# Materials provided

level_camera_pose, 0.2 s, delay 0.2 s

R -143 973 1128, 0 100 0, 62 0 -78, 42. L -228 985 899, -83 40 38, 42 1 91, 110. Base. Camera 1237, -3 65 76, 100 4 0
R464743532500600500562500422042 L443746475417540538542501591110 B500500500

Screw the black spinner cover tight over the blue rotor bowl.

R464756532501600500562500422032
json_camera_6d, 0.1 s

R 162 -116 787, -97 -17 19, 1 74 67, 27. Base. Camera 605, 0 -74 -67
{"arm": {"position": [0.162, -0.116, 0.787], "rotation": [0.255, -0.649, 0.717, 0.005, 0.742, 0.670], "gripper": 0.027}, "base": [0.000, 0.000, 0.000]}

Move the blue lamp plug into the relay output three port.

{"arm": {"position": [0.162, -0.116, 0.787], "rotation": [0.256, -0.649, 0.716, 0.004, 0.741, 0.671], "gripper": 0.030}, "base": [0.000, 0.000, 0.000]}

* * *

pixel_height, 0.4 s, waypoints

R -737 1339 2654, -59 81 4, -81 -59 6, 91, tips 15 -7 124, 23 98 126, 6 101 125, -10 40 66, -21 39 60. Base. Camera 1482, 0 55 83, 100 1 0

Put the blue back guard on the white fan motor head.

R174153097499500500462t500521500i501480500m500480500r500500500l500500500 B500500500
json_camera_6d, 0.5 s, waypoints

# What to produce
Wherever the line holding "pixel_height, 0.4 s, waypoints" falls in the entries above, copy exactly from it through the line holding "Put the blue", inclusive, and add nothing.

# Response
pixel_height, 0.4 s, waypoints

R -737 1339 2654, -59 81 4, -81 -59 6, 91, tips 15 -7 124, 23 98 126, 6 101 125, -10 40 66, -21 39 60. Base. Camera 1482, 0 55 83, 100 1 0

Put the blue back guard on the white fan motor head.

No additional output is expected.